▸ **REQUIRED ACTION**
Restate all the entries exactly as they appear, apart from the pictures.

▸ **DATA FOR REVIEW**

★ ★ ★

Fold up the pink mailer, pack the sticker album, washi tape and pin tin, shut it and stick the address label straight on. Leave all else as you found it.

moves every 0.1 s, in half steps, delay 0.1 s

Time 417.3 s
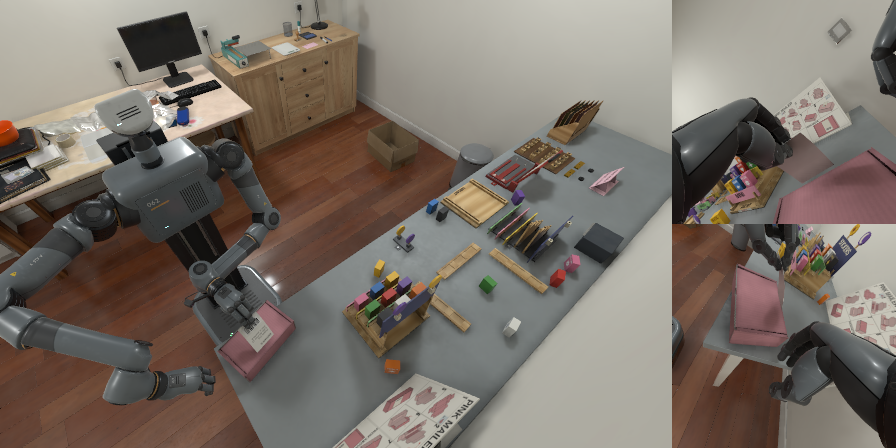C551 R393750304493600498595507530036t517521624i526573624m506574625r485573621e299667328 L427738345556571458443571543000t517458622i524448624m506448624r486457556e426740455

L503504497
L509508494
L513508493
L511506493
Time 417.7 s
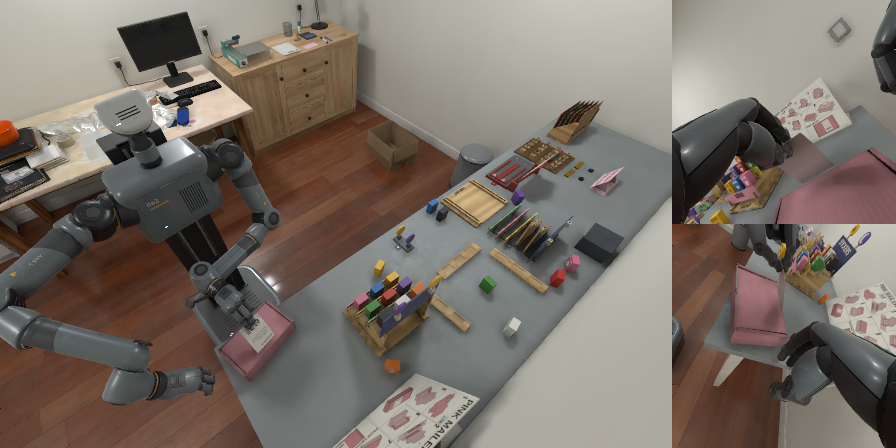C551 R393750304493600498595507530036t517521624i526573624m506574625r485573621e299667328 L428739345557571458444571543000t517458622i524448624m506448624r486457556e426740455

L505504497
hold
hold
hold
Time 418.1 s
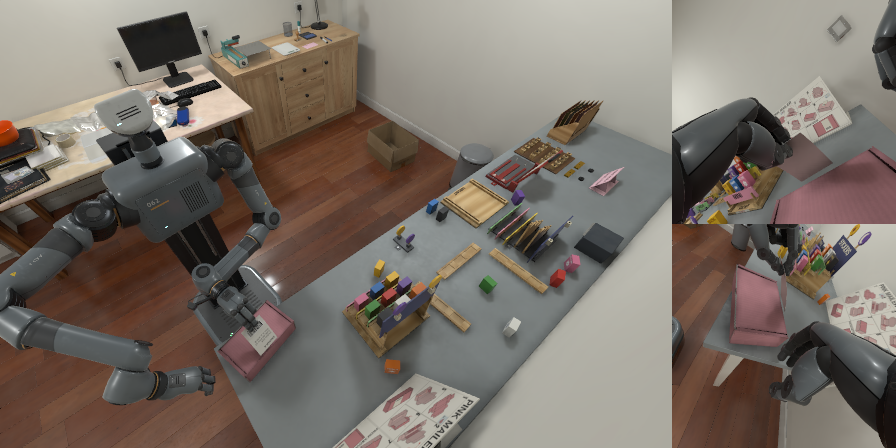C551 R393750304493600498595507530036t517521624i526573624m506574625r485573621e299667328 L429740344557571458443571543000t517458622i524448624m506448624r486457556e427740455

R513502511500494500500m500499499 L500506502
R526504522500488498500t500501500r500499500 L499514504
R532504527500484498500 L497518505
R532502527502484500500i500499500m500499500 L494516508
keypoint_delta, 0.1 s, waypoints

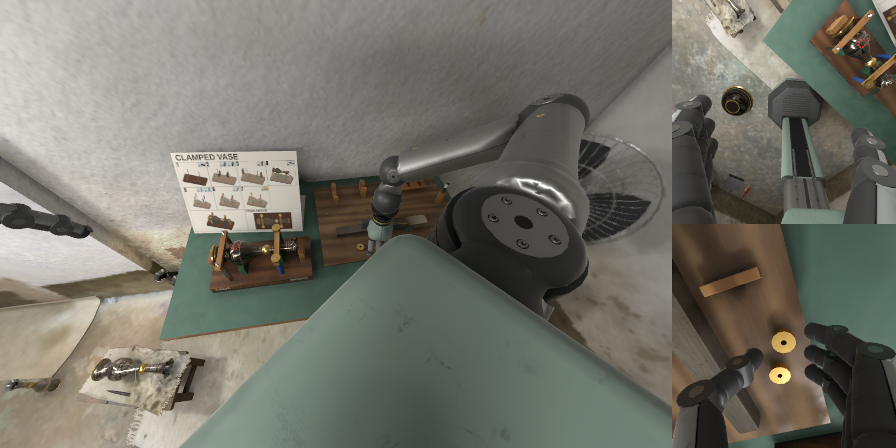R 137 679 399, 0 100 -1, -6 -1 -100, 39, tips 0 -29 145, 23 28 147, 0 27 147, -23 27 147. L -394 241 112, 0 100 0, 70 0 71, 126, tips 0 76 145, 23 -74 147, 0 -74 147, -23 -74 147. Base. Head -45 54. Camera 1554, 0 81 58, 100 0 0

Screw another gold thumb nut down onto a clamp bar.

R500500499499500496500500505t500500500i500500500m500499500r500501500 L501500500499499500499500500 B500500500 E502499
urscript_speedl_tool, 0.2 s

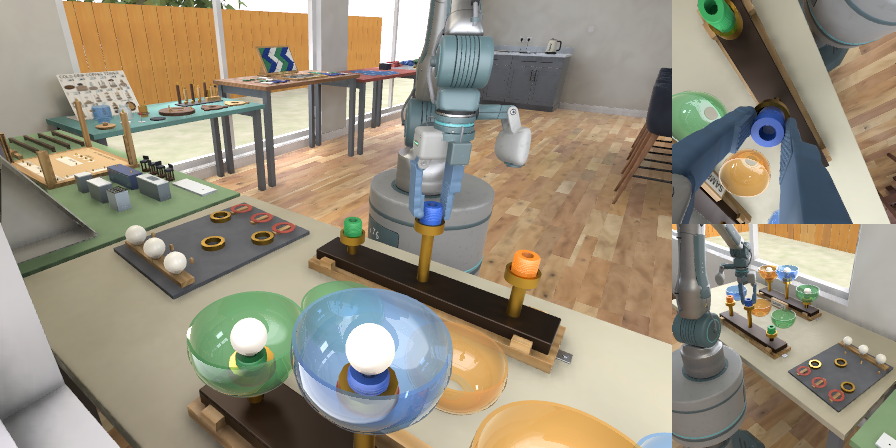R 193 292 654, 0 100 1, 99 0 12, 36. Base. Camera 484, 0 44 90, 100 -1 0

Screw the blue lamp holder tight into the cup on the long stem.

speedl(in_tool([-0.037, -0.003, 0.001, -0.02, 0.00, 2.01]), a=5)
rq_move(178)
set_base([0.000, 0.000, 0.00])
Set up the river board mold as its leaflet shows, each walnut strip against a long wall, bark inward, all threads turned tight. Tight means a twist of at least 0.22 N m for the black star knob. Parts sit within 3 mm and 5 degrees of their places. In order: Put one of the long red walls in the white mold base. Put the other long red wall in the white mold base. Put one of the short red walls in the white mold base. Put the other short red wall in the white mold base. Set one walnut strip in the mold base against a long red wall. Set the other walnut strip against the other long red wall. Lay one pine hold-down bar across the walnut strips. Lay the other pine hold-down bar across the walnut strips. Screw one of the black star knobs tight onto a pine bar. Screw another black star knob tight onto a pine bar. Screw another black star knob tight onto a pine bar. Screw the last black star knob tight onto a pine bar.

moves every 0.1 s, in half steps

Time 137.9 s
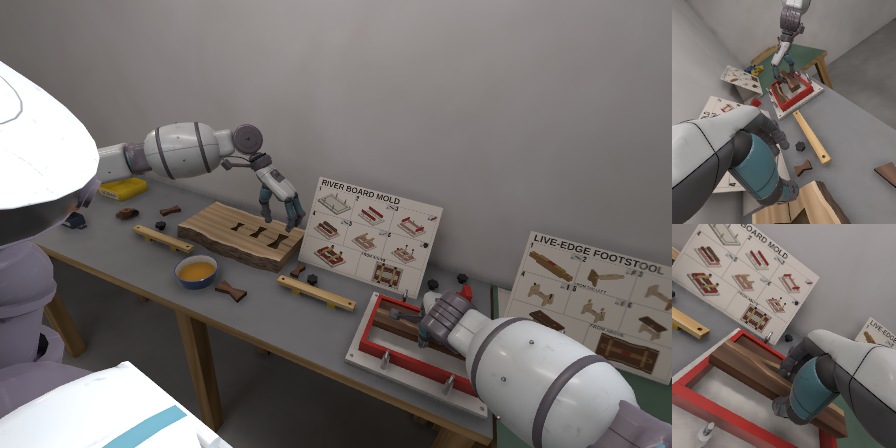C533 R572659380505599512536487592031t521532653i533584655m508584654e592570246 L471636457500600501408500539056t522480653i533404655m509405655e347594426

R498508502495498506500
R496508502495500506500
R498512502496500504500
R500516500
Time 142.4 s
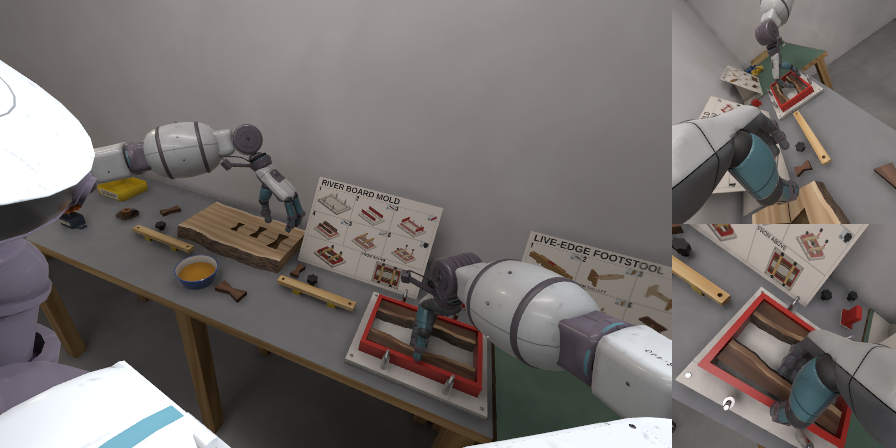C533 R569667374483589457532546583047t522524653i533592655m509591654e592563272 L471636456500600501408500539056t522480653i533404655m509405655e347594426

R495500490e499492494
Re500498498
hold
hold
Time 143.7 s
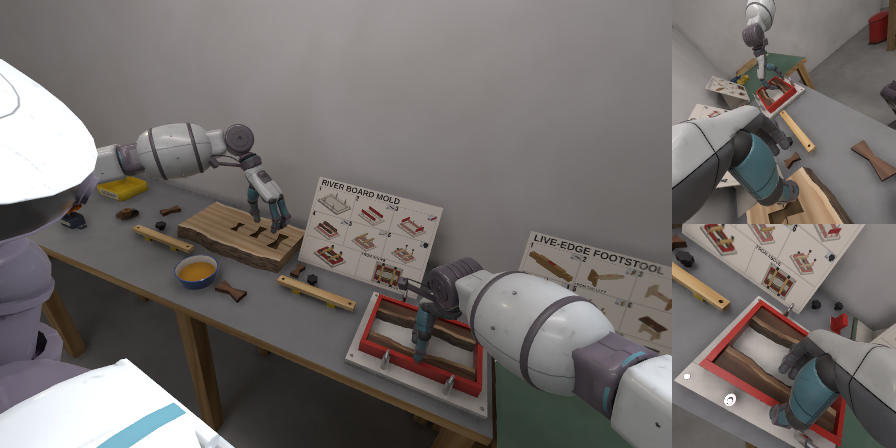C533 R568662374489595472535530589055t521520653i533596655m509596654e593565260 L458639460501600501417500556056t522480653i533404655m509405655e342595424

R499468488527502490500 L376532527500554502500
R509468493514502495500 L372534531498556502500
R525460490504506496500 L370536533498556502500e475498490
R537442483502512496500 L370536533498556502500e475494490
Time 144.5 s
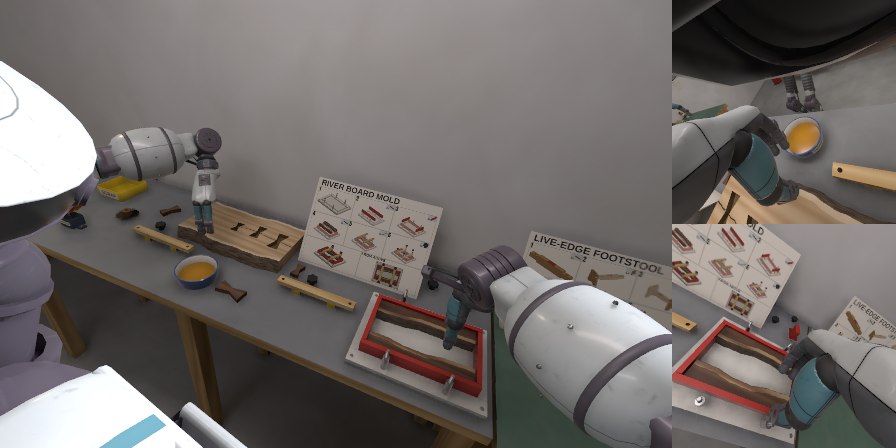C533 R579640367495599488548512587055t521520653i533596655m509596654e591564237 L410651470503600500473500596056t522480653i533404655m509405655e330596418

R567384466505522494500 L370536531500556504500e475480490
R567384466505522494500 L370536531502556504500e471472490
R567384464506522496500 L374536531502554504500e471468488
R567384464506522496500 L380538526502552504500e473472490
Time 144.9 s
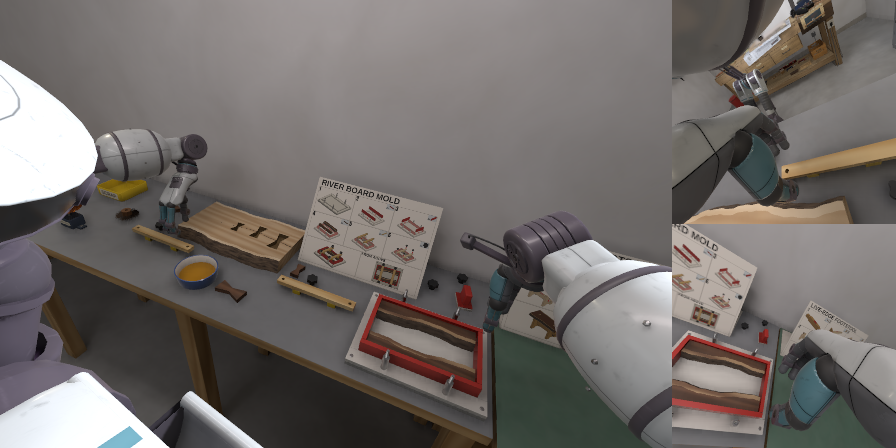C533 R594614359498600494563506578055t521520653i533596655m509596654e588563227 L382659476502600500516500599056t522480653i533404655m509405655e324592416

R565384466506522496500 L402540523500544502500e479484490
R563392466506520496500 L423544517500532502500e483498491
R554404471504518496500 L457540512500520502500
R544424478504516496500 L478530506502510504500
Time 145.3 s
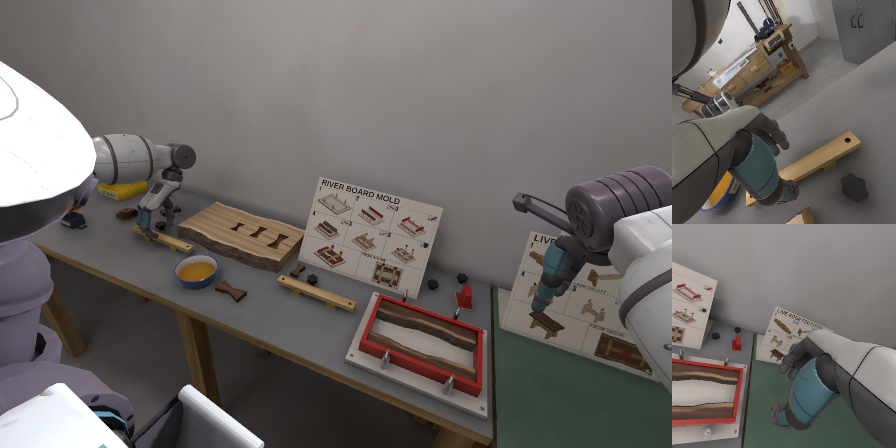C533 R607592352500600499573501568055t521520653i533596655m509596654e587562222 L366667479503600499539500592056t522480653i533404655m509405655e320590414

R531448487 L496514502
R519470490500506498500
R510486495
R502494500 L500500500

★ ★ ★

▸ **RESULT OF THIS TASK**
Fold up the pink mailer, pack the sticker album, washi tape and pin tin, shut it and stick the address label straight on. Leave all else as you found it.

moves every 0.1 s, in half steps, delay 0.1 s

Time 417.3 s
C551 R393750304493600498595507530036t517521624i526573624m506574625r485573621e299667328 L427738345556571458443571543000t517458622i524448624m506448624r486457556e426740455

L503504497
L509508494
L513508493
L511506493
Time 417.7 s
C551 R393750304493600498595507530036t517521624i526573624m506574625r485573621e299667328 L428739345557571458444571543000t517458622i524448624m506448624r486457556e426740455

L505504497
hold
hold
hold
Time 418.1 s
C551 R393750304493600498595507530036t517521624i526573624m506574625r485573621e299667328 L429740344557571458443571543000t517458622i524448624m506448624r486457556e427740455

R513502511500494500500m500499499 L500506502
R526504522500488498500t500501500r500499500 L499514504
R532504527500484498500 L497518505
R532502527502484500500i500499500m500499500 L494516508
keypoint_delta, 0.1 s, waypoints

R 137 679 399, 0 100 -1, -6 -1 -100, 39, tips 0 -29 145, 23 28 147, 0 27 147, -23 27 147. L -394 241 112, 0 100 0, 70 0 71, 126, tips 0 76 145, 23 -74 147, 0 -74 147, -23 -74 147. Base. Head -45 54. Camera 1554, 0 81 58, 100 0 0

Screw another gold thumb nut down onto a clamp bar.

R500500499499500496500500505t500500500i500500500m500499500r500501500 L501500500499499500499500500 B500500500 E502499
urscript_speedl_tool, 0.2 s

R 193 292 654, 0 100 1, 99 0 12, 36. Base. Camera 484, 0 44 90, 100 -1 0

Screw the blue lamp holder tight into the cup on the long stem.

speedl(in_tool([-0.037, -0.003, 0.001, -0.02, 0.00, 2.01]), a=5)
rq_move(178)
set_base([0.000, 0.000, 0.00])
Set up the river board mold as its leaflet shows, each walnut strip against a long wall, bark inward, all threads turned tight. Tight means a twist of at least 0.22 N m for the black star knob. Parts sit within 3 mm and 5 degrees of their places. In order: Put one of the long red walls in the white mold base. Put the other long red wall in the white mold base. Put one of the short red walls in the white mold base. Put the other short red wall in the white mold base. Set one walnut strip in the mold base against a long red wall. Set the other walnut strip against the other long red wall. Lay one pine hold-down bar across the walnut strips. Lay the other pine hold-down bar across the walnut strips. Screw one of the black star knobs tight onto a pine bar. Screw another black star knob tight onto a pine bar. Screw another black star knob tight onto a pine bar. Screw the last black star knob tight onto a pine bar.

moves every 0.1 s, in half steps

Time 137.9 s
C533 R572659380505599512536487592031t521532653i533584655m508584654e592570246 L471636457500600501408500539056t522480653i533404655m509405655e347594426

R498508502495498506500
R496508502495500506500
R498512502496500504500
R500516500
Time 142.4 s
C533 R569667374483589457532546583047t522524653i533592655m509591654e592563272 L471636456500600501408500539056t522480653i533404655m509405655e347594426

R495500490e499492494
Re500498498
hold
hold
Time 143.7 s
C533 R568662374489595472535530589055t521520653i533596655m509596654e593565260 L458639460501600501417500556056t522480653i533404655m509405655e342595424

R499468488527502490500 L376532527500554502500
R509468493514502495500 L372534531498556502500
R525460490504506496500 L370536533498556502500e475498490
R537442483502512496500 L370536533498556502500e475494490
Time 144.5 s
C533 R579640367495599488548512587055t521520653i533596655m509596654e591564237 L410651470503600500473500596056t522480653i533404655m509405655e330596418

R567384466505522494500 L370536531500556504500e475480490
R567384466505522494500 L370536531502556504500e471472490
R567384464506522496500 L374536531502554504500e471468488
R567384464506522496500 L380538526502552504500e473472490
Time 144.9 s
C533 R594614359498600494563506578055t521520653i533596655m509596654e588563227 L382659476502600500516500599056t522480653i533404655m509405655e324592416

R565384466506522496500 L402540523500544502500e479484490
R563392466506520496500 L423544517500532502500e483498491
R554404471504518496500 L457540512500520502500
R544424478504516496500 L478530506502510504500
Time 145.3 s
C533 R607592352500600499573501568055t521520653i533596655m509596654e587562222 L366667479503600499539500592056t522480653i533404655m509405655e320590414

R531448487 L496514502
R519470490500506498500
R510486495
R502494500 L500500500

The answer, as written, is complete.